Mais la réciproque est-elle vraie, et peut-on dire que les modèles une fois remis à jour seraient susceptibles de revenir vers la réalité d travail concret, pour l'éclairer en retour ? Sans doute, et en ce sens-ci. Le travail tel qu'il apparaît aujourd'hui, et tel qu'il est appelé aujourd'hui par les structures techniques contemporaines (on se reportera aux cinq points de notre introduction) est protéiforme. C'est un fonctionnement multidimensionnel spatialement et temporellement multifactoriel. Il offre le paradoxe d'exiger à la fois la souplesse la plus grande possible et, en même temps, ces contraintes, ces délimita­tions préalables que les spécimens humaines requièrent pour se percevoir en société. De la même manière il exige de chevaucher le loisir sans se confondre trop avec lui. De ne pas s'enfermer dans la convertibilité du salaire, tout en demeurant relativement et même perceptiblement convertible.

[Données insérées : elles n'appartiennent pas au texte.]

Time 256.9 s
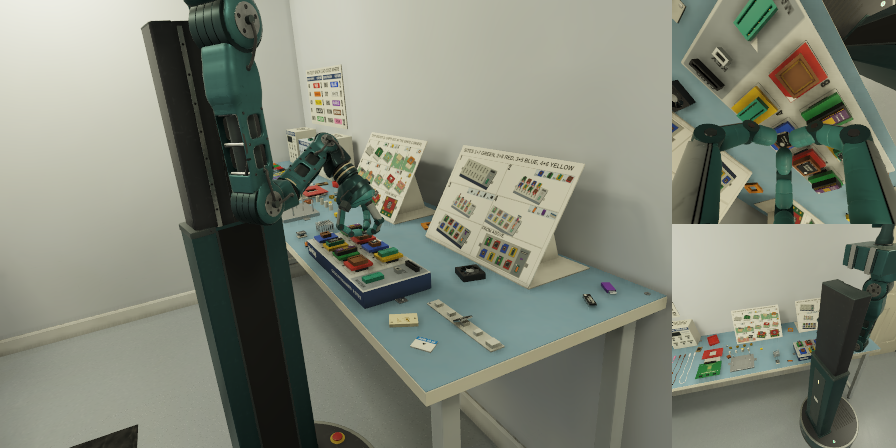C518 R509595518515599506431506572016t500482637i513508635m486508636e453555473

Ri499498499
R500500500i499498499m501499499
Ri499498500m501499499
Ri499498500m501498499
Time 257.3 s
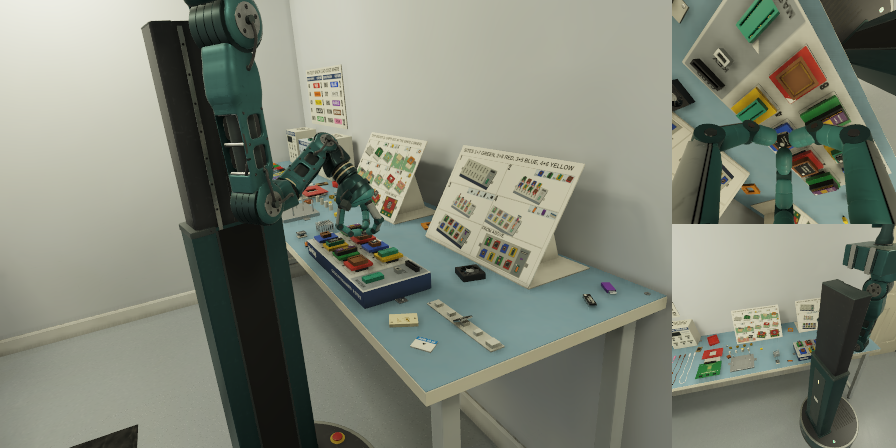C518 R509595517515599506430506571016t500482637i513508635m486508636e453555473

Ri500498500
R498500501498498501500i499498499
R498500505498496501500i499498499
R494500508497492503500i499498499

C'est là que les modèles d’équilibre (dynamique) sont utiles, en ce que, confrontant ces diverses relations, avec leurs tensions, ils peuvent voir qu'elles comportent des impasses dans certaines directions, des ouvertures dans d'autres. Repartons du fait qu'avaient nié certains modèles d'équilibre classiques, et qu'avaient souligné certains modèles d'analyse à la Keynes, et que confirme le bon sens, à savoir que ce n'est pas le travailleur mais le patron (la firme) qui est le proposeur et délimitateur non seulement de l'emploi (du job) mais aussi du travail. Alors, jusqu'où le patron (la firme) job-setter peut-il proposer des contrats de travail différenciés pour répondre aux exigences multidimensionnelles, multitemporelles et multilocales d'un travail actuel dans beaucoup de branches de la production ? Quels sont les coûts de cette différenciation, d'une offre de travail pertinente comparés aux coûts latents d'une offre de travail moins pertinente (absentéisme, coulage, distraction) ? Tel est le genre de question où les convertibilités (même hypothétiques) réinterviennent, et où les modèles d'équilibre retrouvent donc leur office. On voit du même coup qu'ils auront alors à s'affiner à propos de sous-facteurs, qui n'ont sans doute pas les mêmes coûts de prise en charge et les mêmes coûts liés à leur non-prise en charge : ainsi le taux souhaité (individuellement) et souhaitable (techniquement) d'indépendance et de hiérarchie, de détermination endogène et exogène, de conditionnement par l'espace ou la distribution temporelle (distribution temporelle qui comprend non seulement les temps et moments de travail, mais les durées de contrats)...

L'action de modèles théoriques mis à jour n'est pas seulement pratique. Elle peut puissamment contribuer à dissoudre les métaphysiques surannées. Car c'est dans les modèles d'équilibre traditionnels que les préjugés métaphysiques se sont dissimulés et ont persisté au mieux, - presque invinciblement, pensait Keynes pour les autres et pour lui-même. C'est en eux que le travail s'est confirmé longtemps comme désutilité, comme contrepartie d'un salaire, comme quantité estimable par les approximations successives walrasiennes, etc. La métaphysique occidentale du travail est actuellement ébranlées, purifiée, déplacée par les échecs du travail, par sa pratique dans d'autres cultures comme le Japon, par l'éthique générale ambiante, par la biologie cladiste et la sémiotique de l'animal signé. Il est bon qu'elle soit rectifiée jusque dans la théorie pure qui en a été, très occidentalement, la source la plus pure : la convertibilité du même au même, en l'occurrence celle de la compensation réciproque de l'utile et de l'inutile. L'anthropologie fondamentale montre assez le travail comme un des facteurs les plus productifs du non-même, de l'instaurateur, en même temps comme imprévu subjectivant et comme stabilisation objectivante.